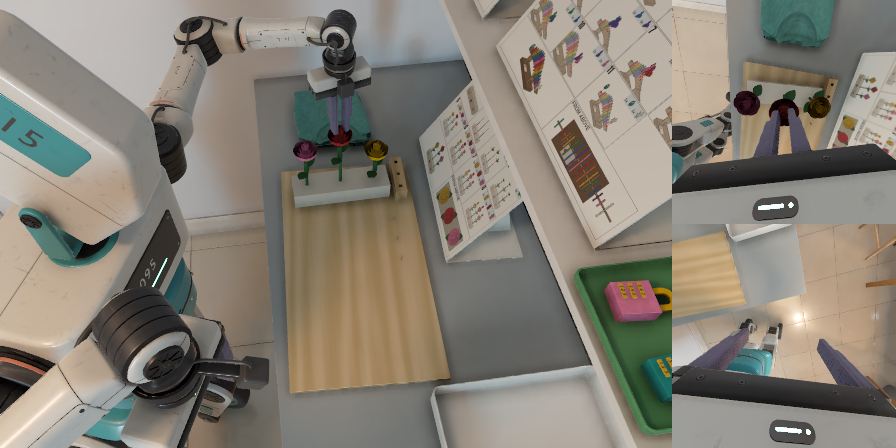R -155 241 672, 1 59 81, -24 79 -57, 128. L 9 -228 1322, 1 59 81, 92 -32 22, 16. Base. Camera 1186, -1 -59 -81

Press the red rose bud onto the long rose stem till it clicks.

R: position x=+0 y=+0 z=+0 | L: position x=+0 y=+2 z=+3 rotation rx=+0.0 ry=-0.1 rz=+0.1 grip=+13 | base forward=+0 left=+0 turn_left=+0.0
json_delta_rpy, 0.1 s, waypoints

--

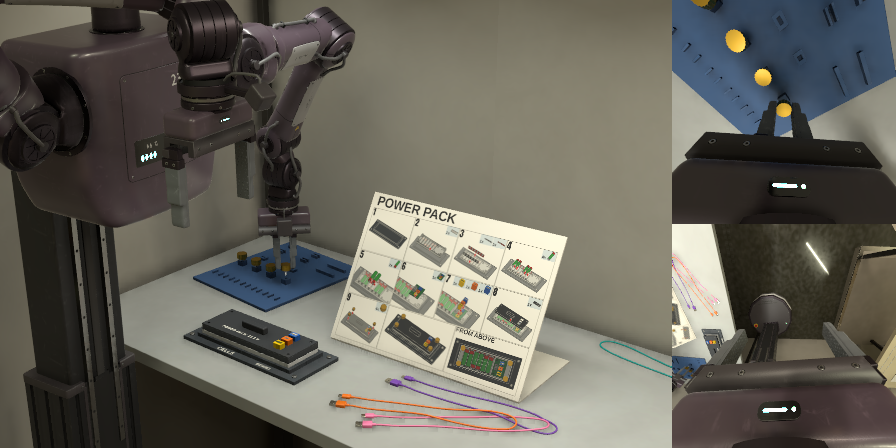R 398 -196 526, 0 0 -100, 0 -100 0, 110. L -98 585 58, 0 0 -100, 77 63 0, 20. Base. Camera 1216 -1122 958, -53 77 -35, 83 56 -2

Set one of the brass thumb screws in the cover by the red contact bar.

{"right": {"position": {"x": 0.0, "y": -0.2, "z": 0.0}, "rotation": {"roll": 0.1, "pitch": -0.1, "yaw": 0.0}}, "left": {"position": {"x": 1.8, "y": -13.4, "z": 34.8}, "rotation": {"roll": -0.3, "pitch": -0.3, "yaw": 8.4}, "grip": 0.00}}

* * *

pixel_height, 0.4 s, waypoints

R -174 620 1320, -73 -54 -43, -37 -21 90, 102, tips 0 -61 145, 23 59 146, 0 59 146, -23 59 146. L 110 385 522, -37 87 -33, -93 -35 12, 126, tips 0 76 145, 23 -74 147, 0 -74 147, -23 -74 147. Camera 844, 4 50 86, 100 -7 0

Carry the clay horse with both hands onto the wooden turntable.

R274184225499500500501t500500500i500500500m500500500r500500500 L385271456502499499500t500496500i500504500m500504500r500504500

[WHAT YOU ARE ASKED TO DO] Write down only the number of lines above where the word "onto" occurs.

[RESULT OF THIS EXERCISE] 2